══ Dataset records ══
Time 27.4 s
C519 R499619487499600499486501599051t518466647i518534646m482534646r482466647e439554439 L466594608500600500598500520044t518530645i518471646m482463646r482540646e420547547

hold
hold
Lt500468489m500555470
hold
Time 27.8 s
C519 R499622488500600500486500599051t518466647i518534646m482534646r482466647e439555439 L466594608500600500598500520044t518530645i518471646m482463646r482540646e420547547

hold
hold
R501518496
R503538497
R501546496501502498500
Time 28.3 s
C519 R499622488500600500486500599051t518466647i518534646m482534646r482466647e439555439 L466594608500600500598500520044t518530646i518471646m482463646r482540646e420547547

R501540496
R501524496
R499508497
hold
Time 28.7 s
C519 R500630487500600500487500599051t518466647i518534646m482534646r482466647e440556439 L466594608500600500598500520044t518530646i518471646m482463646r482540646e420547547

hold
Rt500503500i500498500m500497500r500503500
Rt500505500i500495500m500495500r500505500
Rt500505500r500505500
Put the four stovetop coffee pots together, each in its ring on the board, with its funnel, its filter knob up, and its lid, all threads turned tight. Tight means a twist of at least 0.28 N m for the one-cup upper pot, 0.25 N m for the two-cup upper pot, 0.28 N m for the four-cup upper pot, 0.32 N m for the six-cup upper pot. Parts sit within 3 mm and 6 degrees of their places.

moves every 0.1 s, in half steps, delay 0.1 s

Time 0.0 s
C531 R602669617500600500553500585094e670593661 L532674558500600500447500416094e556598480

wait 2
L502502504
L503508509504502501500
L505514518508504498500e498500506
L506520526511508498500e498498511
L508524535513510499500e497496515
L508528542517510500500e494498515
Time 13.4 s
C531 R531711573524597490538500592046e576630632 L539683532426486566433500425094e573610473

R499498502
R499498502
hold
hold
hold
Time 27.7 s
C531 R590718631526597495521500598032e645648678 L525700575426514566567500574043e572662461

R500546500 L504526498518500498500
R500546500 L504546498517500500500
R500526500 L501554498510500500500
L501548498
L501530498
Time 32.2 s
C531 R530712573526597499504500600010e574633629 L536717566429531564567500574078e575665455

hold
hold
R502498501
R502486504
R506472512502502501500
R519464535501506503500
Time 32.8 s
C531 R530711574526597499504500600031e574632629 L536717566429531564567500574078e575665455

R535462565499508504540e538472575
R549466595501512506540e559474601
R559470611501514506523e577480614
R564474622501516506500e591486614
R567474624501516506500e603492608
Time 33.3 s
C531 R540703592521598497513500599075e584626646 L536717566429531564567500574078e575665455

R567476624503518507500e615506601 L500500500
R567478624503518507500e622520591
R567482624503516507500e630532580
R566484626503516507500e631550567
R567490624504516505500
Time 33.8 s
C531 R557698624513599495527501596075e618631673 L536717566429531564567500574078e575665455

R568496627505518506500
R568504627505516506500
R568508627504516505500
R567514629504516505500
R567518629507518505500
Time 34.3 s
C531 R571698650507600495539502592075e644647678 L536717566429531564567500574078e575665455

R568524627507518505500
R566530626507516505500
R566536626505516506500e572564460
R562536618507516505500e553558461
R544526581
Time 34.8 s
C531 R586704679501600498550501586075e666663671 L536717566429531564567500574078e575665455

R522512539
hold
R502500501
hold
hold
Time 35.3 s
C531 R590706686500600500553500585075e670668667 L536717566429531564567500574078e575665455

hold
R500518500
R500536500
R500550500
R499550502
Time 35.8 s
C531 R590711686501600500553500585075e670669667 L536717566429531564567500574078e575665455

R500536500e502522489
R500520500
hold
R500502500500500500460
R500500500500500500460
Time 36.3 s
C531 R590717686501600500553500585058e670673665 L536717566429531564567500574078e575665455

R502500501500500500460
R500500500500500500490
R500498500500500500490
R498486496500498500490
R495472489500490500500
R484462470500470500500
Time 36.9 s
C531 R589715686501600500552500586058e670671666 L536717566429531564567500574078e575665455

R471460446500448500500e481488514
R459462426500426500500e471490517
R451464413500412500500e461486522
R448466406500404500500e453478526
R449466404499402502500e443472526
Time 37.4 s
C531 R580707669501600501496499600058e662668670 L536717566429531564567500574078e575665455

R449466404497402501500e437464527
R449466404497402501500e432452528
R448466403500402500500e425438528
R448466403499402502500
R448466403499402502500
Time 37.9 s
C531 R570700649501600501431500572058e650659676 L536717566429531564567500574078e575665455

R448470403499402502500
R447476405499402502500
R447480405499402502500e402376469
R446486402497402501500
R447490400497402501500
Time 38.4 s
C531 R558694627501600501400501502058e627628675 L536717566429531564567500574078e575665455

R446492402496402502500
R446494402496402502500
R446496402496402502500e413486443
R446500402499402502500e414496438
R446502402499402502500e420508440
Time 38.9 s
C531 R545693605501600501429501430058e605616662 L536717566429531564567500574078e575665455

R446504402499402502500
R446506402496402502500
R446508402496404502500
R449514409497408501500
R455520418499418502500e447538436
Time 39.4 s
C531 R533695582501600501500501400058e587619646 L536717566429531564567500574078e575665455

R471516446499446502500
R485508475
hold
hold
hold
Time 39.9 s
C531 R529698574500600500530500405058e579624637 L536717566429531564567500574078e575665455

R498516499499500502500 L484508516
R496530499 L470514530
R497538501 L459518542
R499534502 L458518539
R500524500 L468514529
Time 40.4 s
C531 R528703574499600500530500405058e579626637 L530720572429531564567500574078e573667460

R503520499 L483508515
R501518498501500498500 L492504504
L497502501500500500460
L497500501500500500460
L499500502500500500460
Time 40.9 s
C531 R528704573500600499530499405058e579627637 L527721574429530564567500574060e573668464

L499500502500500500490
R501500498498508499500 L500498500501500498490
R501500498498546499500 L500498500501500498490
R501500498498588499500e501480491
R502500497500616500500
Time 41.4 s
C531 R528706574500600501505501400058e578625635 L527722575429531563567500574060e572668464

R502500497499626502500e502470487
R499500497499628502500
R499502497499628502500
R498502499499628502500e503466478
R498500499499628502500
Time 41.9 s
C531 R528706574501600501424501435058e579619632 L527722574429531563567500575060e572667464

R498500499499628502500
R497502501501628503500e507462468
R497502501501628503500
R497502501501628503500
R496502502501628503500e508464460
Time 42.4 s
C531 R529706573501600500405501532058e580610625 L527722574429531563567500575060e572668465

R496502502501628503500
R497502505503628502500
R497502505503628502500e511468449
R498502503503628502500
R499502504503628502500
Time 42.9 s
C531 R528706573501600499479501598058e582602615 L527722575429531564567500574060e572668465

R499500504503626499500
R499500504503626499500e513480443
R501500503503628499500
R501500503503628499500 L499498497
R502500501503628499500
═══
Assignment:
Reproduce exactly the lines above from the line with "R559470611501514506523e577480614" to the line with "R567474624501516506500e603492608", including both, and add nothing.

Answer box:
R559470611501514506523e577480614
R564474622501516506500e591486614
R567474624501516506500e603492608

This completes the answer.